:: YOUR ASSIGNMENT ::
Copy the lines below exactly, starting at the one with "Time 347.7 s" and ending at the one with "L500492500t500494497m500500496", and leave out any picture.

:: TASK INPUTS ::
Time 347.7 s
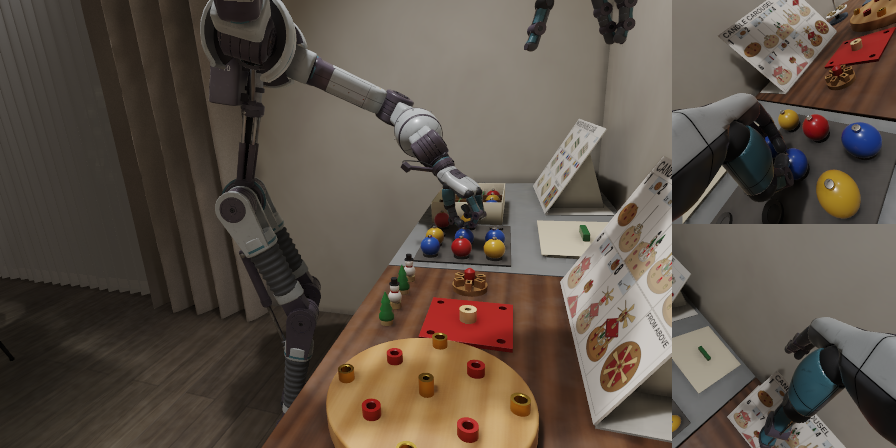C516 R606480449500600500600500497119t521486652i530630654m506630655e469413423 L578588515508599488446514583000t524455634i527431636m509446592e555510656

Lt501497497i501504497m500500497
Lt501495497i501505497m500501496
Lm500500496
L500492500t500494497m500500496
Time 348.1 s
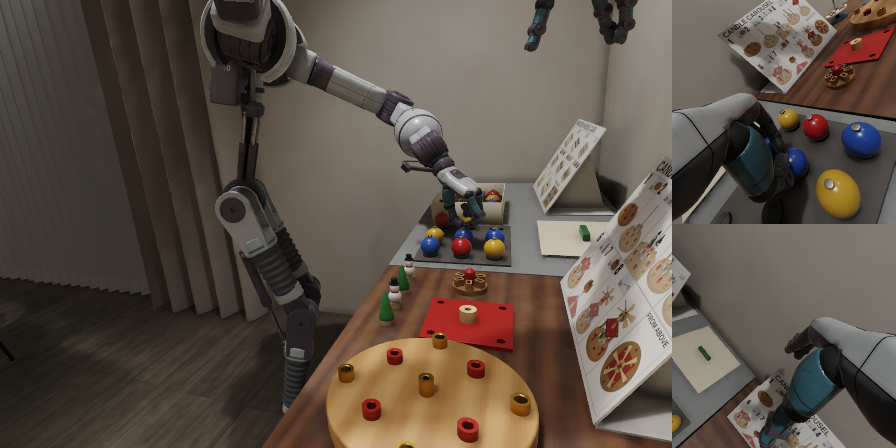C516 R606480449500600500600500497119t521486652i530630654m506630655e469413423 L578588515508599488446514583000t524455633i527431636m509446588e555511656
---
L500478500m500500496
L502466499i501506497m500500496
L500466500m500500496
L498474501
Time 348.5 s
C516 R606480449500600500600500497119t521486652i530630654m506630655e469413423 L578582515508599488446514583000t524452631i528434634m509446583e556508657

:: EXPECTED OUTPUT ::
Time 347.7 s
C516 R606480449500600500600500497119t521486652i530630654m506630655e469413423 L578588515508599488446514583000t524455634i527431636m509446592e555510656

Lt501497497i501504497m500500497
Lt501495497i501505497m500501496
Lm500500496
L500492500t500494497m500500496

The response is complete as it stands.